The tavern initially was named the Eagle Exchange Tavern. In 1831, they added a frame to the log structure to create Chicago's first hotel, the Sauganash Hotel. When completed, it was one of only two residential structures on the south side of the main branch of the Chicago River, the other being that of his brother, Col. Jean B. Beaubien. The settlement had only twelve houses at the time. The hostelry immediately became famous, and when reconstructed later became the city's largest and finest hotel. Immediately adjacent to the hotel's public bar was Chicago's first drug store.
The Greek Revival trim of the new hotel contrasted with the other eleven buildings of Chicago. The symmetry of its facade was typical to contemporary Greek Revival practiced on the East Coast. Juliette Kinzie, who came to Chicago from Connecticut in 1831, described it as "a pretentious white two-story building, with bright blue wood shutters, the admiration of all the little circle at Wolf Point". The hostelry's clientele transcended race, with natives and settlers enjoying each other's company.

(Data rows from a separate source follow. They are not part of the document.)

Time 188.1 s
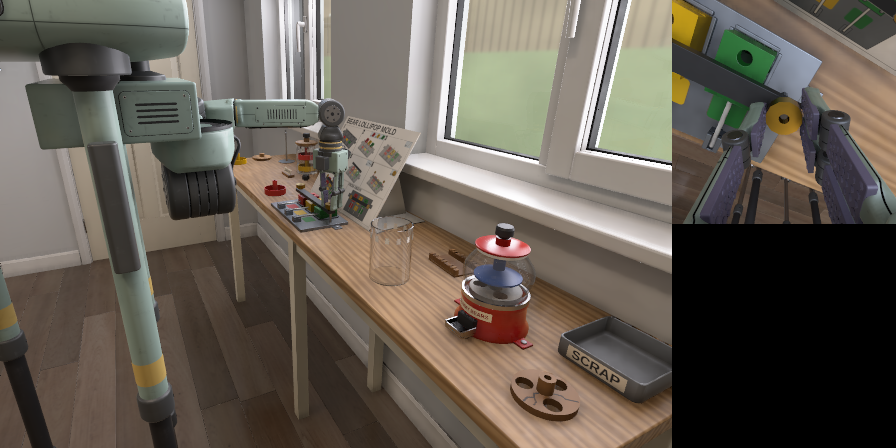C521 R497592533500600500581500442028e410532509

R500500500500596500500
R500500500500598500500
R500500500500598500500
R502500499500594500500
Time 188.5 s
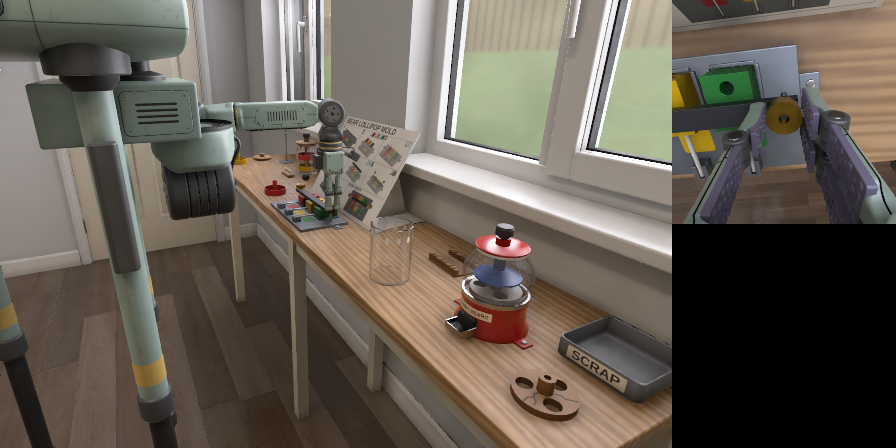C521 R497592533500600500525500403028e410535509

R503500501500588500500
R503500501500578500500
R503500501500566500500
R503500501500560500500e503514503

The flow of travelers and settlers intensified with the end of the Black Hawk War in 1832. In 1833 the hotel housed the election of the first town trustees of the newly formed Town of Chicago. Beaubien kept the hotel until 1834 and during his ownership he regularly entertained guests with his violin. On August 18, 1835, two years after the Potawatomi natives signed the treaty agreeing to be moved to a reservation beyond the Mississippi River in northwestern Missouri, they selected 800 braves to perform their last war dance parade on a path that passed in front of the hotel.

In 1835, a Mr. Davis assumed control of the hotel, which subsequently had a series of proprietors. The building briefly served as Chicago's first theater, and hosted the first Chicago Theatre Company in November 1837 in an abandoned dining room. By 1839, it returned to service as a hotel, but was destroyed by fire in 1851, and subsequently torn down. The Wigwam was built in its place nine years later.

==Honoree==
Billy Caldwell "Sauganash", who served as a captain in the British Indian Department, was the honoree of the hotel. Born in 1782, Billy's father was Colonel Caldwell, an Irish officer in the British Army stationed at Niagara; his mother was a Mohawk, daughter of a chief named Rising Sun. He was brought to Detroit as a youth and raised by his father and step-mother. Caldwell was called naturally smart and by consequence of his education became fluent in French, English, and Mohawk. He later forgot Mohawk through disuse and it was replaced with Potawatomi. As a captain in the British Indian Department, Billy fought alongside Tecumseh until he died at the Battle of the Thames.

==Theater==
In 1834 (three years before Chicago was incorporated as a city), the hotel hosted the first professional public performance in Chicago for $.50 for adults and $.25 for children. The show promised a wide variety of talents including ventriloquism. In the following two years, several traveling showmen performed at the hotel. In 1837, the Chicago Theater, which was the first local theater company, set up shop in the hotel's abandoned dining room. Co-managers Harry Isherwood and Alexander McKinzie procured an amusement license for the company from the city council, and it began performing a different billed show every night starting in late October or early November for approximately six weeks. The plays included titles The Idiot Witness, The Stranger, and The Carpenter of Rouen. Production of The Stranger took place in the dining room of the hotel. Following a six-week engagement, the company went on tour until the following spring, when it returned to a different local venue.